THE BEST AND ONLY NECESSARY SOLUTION is to canonicalize your website so there is only one version of protocol/domain being used. This fixes the problem at the source.
As Ruth mentioned, relative links can be a requirement if you have dev/test/stage/production environments. And if your dev team has to hand code things and your domain name (or protocol) ever changes, every link on the site will need to be updated. Not a way to make friends with your dev team. :-)
So relative links are my first choice, but I'm usually a fan of root-relative links to help prevent spider traps--all links start with a forward slash so they're referencing the root of the website instead of the location of the current page.
The scraping thing is a non-issue. It's trivial to replace the domain when scraping a site to make the links relative instead of absolute. Most of the scraping tools I've used do that automatically.
And specifying the canonical URL is definitely a good thing. Here's more about it, from Google: https://support.google.com/webmasters/answer/13906...
Great Whiteboard Friday, and apt timing as we are in the process of building a new website!
Ok so if someone could please help me and confirm the below points as I understand them:
1) The 4x versions of domain should resolve (redirect) to a single domain server side? (Will this also ensure all the link equity from existing backlinks to the different domains are passed to our preferred version?)
2) Web editors going forward should ideally use the absolute url of the prefrred domain in all internal linking?
Thank you so much MOZZERS!
Ben, London
Great article Ruth thank you for the information.
Thank you Ruth for this fantastic Whiteboard Friday. It has helped me understand why do few website self-canonicalize the pages. Nobody was able to answer this question. I even posted in the Q&A section. I even attended the Google Hangout to get the answer but... :p Thanks a ton!
Thanks for the article. We are developing tutor profiles on our website and would like to know whether you know what the best option to use in terms of URL structure. for e.g. www.gutsytutoring.co.za / tutors-rondebosch-cape-town or www.gutsytutoring.co.za/tutors/rondebosch/cape-town/ . Which is the best in terms of SEO?
Hi Kyle,
I recommend posting this question to the Moz Q&A forum, where it will be seen by more SEO experts who can weigh in.
Hey Ruth,
As somebody in the top 20 on Q&A I have reference this article multiple times. It is extremely valuable.
The one part I wish was brought up was setting the canonical via Google Webmasters tools / search Console. In all fairness though geo SEO goes so far. On Google search console does not matter much outside of certain countries.
Therefore GWTs cannot fix everything if you're using Yandex, Baidu or even Yahoo! in Japan
That's a great topic to do some analysis on. How many people are experts who watch WBF and how many people are trying to do it themselves. Just learn or finding that they need any agency.
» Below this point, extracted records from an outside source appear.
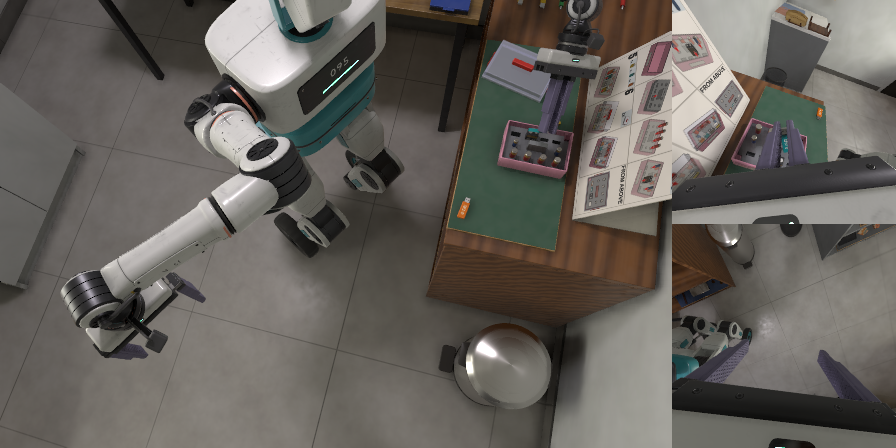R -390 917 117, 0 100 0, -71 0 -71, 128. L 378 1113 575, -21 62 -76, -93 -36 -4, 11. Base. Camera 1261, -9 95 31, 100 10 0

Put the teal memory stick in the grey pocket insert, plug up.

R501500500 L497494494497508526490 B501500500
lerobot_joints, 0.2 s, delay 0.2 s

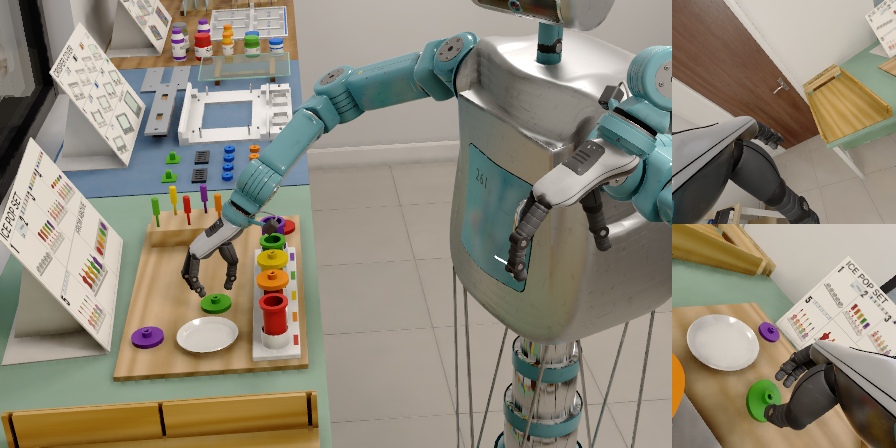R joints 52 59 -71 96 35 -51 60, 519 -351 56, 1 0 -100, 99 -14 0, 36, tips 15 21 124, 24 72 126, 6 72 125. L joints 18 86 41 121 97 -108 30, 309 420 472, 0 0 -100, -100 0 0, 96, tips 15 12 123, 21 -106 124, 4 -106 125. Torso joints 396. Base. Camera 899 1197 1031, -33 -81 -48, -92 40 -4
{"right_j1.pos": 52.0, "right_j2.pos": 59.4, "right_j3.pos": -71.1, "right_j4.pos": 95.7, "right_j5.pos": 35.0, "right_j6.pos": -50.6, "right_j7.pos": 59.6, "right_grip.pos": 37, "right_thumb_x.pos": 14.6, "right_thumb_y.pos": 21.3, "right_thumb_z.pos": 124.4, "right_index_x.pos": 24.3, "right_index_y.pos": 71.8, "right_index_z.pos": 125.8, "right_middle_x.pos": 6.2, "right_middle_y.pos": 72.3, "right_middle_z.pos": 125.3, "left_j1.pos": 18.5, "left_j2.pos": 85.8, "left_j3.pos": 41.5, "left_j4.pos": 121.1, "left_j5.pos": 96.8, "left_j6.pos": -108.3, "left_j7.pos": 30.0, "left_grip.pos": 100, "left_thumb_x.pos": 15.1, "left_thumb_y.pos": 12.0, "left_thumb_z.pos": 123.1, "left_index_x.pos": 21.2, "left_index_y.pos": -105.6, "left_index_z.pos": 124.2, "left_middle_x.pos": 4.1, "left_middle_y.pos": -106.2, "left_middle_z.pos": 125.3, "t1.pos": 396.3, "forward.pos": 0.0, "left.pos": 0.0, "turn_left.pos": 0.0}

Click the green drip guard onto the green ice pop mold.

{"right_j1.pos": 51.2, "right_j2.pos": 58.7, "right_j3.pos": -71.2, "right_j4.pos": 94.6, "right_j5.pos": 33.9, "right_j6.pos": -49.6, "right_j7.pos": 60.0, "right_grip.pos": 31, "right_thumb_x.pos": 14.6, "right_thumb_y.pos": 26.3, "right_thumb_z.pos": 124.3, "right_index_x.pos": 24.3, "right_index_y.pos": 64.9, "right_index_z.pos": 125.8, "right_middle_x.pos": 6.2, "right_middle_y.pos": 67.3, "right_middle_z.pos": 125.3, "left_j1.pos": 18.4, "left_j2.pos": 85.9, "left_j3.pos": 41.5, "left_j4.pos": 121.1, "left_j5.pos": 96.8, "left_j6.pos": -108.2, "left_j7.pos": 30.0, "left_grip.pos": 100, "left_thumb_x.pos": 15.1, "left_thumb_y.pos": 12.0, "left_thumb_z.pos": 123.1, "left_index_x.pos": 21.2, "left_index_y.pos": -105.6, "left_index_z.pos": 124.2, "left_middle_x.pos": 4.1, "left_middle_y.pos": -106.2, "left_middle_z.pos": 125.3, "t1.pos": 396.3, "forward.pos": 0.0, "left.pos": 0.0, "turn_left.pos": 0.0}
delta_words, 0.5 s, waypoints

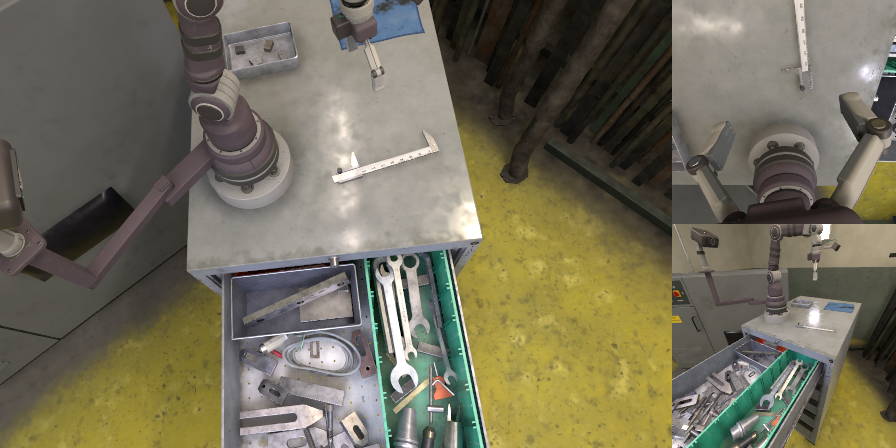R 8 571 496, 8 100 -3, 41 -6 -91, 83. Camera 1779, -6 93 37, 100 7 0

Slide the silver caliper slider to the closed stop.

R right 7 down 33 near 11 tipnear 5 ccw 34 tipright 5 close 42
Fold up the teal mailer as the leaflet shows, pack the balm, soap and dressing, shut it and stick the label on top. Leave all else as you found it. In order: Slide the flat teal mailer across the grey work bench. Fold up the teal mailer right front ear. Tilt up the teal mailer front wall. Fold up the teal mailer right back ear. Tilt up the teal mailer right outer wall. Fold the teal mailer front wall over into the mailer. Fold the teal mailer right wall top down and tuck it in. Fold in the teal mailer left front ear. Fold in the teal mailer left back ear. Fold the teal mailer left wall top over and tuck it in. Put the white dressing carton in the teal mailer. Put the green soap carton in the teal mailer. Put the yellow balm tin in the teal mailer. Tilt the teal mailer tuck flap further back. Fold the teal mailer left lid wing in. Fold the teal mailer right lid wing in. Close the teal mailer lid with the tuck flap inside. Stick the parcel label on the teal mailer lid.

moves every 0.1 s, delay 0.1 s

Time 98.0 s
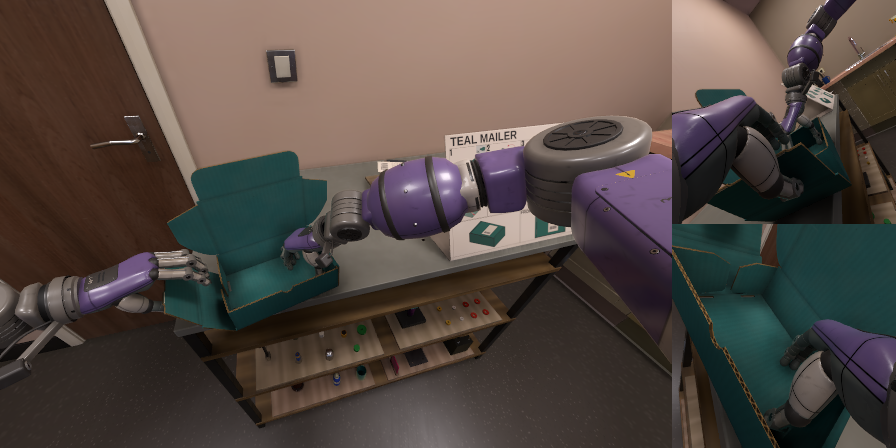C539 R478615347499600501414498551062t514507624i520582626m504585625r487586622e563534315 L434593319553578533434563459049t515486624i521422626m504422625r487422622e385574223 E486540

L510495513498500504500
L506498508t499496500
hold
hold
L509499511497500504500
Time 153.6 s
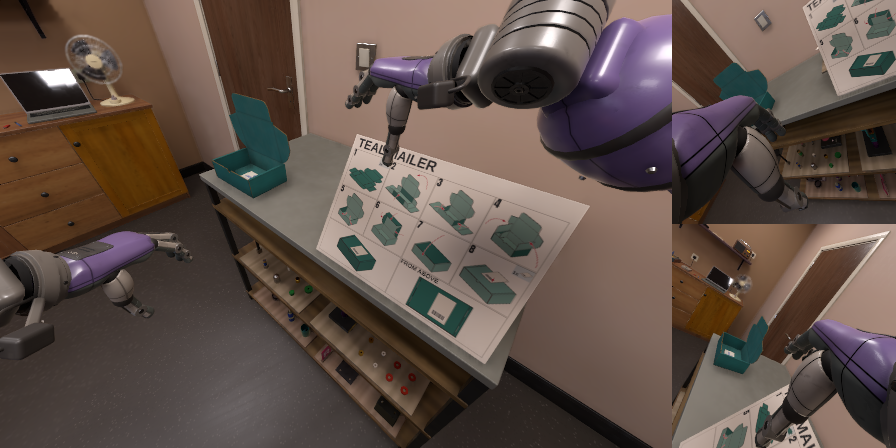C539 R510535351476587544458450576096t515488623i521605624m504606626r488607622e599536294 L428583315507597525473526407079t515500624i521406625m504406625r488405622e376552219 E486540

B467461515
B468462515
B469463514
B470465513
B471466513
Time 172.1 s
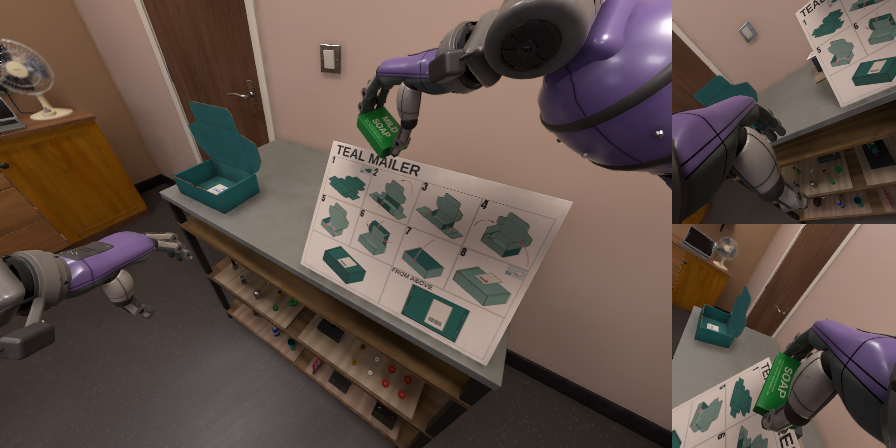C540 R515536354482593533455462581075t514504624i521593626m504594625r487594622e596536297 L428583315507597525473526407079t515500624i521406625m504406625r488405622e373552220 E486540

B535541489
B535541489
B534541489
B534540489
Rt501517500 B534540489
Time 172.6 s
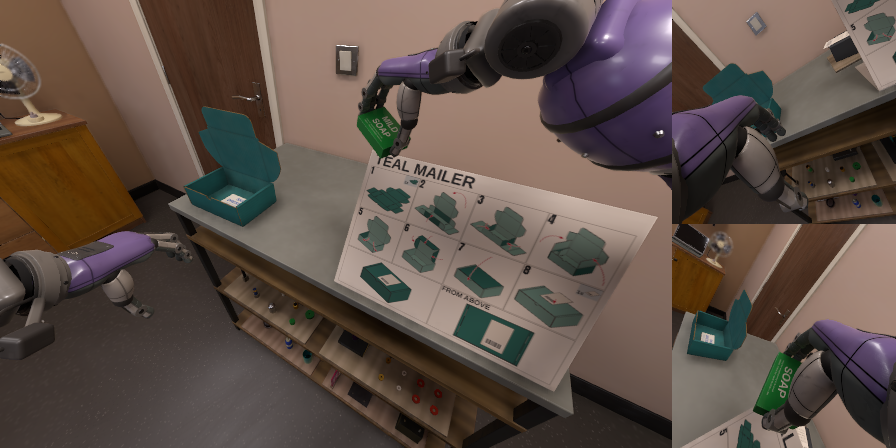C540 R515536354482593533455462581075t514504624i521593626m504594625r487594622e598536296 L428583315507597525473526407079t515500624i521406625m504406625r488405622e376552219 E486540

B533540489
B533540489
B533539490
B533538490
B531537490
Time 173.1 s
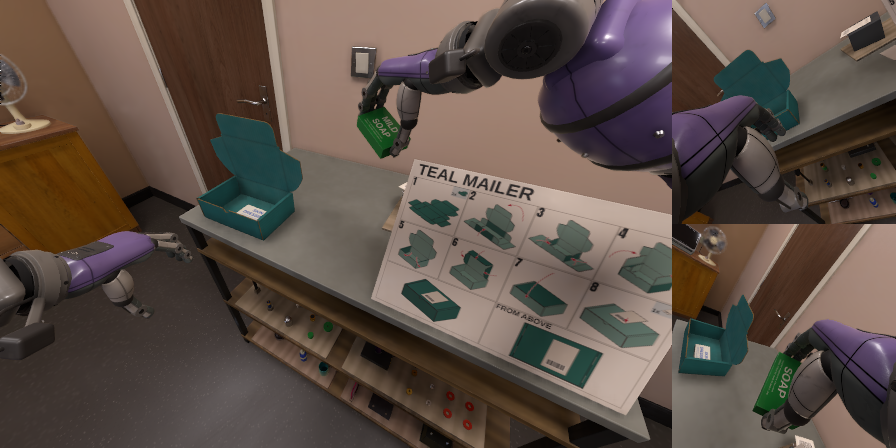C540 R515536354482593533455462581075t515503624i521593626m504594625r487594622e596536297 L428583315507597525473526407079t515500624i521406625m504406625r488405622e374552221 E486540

PS love the idea of bringing the developers in it is something that is needed desperately but also help you get links reference to this article.
All the best,
Tom
You might remember me from such films as...
Really interesting article Ruth. Good to see you're still active on Moz. I work alongside a team of developers so it's invaluable information which I will be passing on and advising accordingly.
Thanks Ruth, recently i had changed my web to https and with canonical and 301 redirect i solved all problems :)
First of all welcome to the Moz community, it's my first post here, however i'v been following the amazing work that has been done for a long time.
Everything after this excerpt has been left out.